Home > A Witch in Time(89)

A Witch in Time(89)
Author: Constance Sayers

“I don’t know.” He shrugged. “Because I could, maybe. Sometimes it’s fun being a demon, Sandra.”

“Will she be the same?”

“No,” he said. “That isn’t his daughter, but he won’t care. It will be enough for him. You’d be surprised at the illusions we sell ourselves.”

Sandra remembered him telling Juliet that once about her own father. There was something bitter in Luke’s voice, something she was missing.

She sat down next to him, took the cigarette from his hand, and took a drag. There was something about what they’d done that had excited her and made her feel connected to Luke again in a way that she hadn’t felt before in this lifetime. She took another deep drag of the cigarette before putting it out with her boot. She put her hand out and, after a few seconds, he took it. Sighing and seeing her breathe in the air, she stood and pulled him up, the warmth of his body when it touched hers enveloping her. Then she led him upstairs to her room and closed the door.

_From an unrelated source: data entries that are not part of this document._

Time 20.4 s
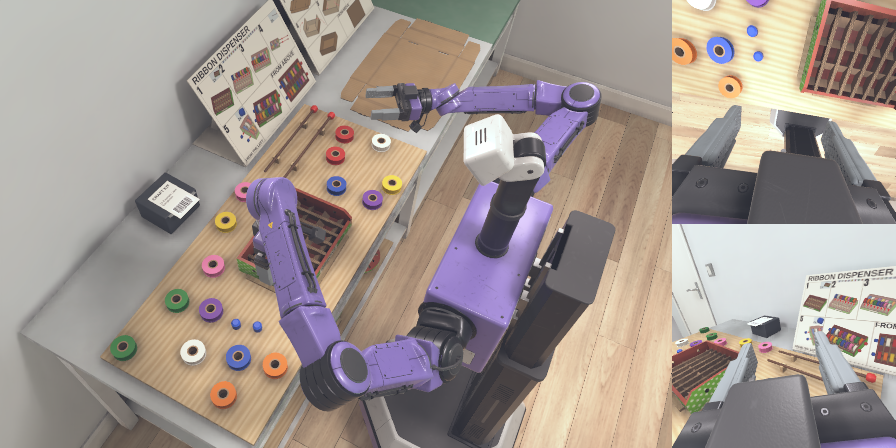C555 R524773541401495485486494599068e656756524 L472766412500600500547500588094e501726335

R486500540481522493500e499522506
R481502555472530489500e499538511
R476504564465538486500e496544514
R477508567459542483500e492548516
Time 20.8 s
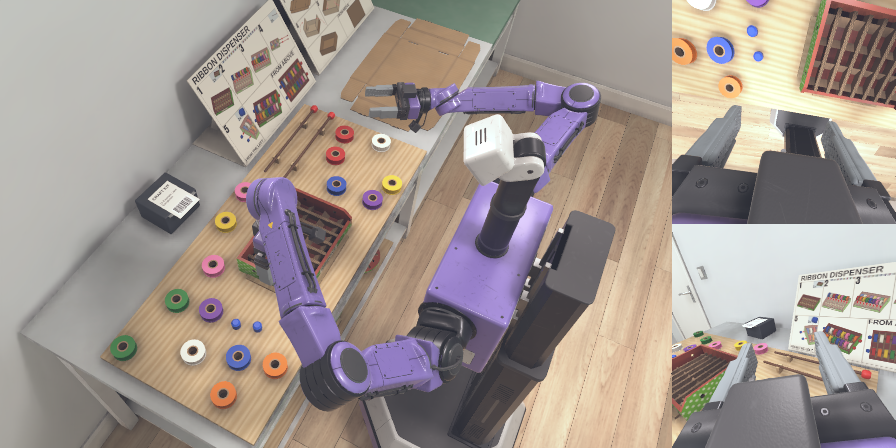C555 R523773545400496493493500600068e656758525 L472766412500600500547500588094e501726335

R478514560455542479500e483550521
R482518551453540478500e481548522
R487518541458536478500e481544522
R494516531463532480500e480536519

A week later, Sandra found the mailman putting a letter in the mailbox early in the morning. He nodded to her as he started the Jeep. They never got letters. Seeing the postmark from Los Angeles, Sandra assumed it was something from her mother, but the writing was off. Looking closer, she’d seen the scribble on countless patient charts. It was from Hugh.

March 2, 1971


Dear Sandra:

I can’t believe it’s been three months since we saw each other. I miss the four of us. Being the one left behind is the hardest—the ghosts of Ezra and you are everywhere here in Los Angeles.

There’s no easy way to say this. Rick was killed in Vietnam a week ago. I’m not getting a lot of details on what happened. Kim thought you’d want to know.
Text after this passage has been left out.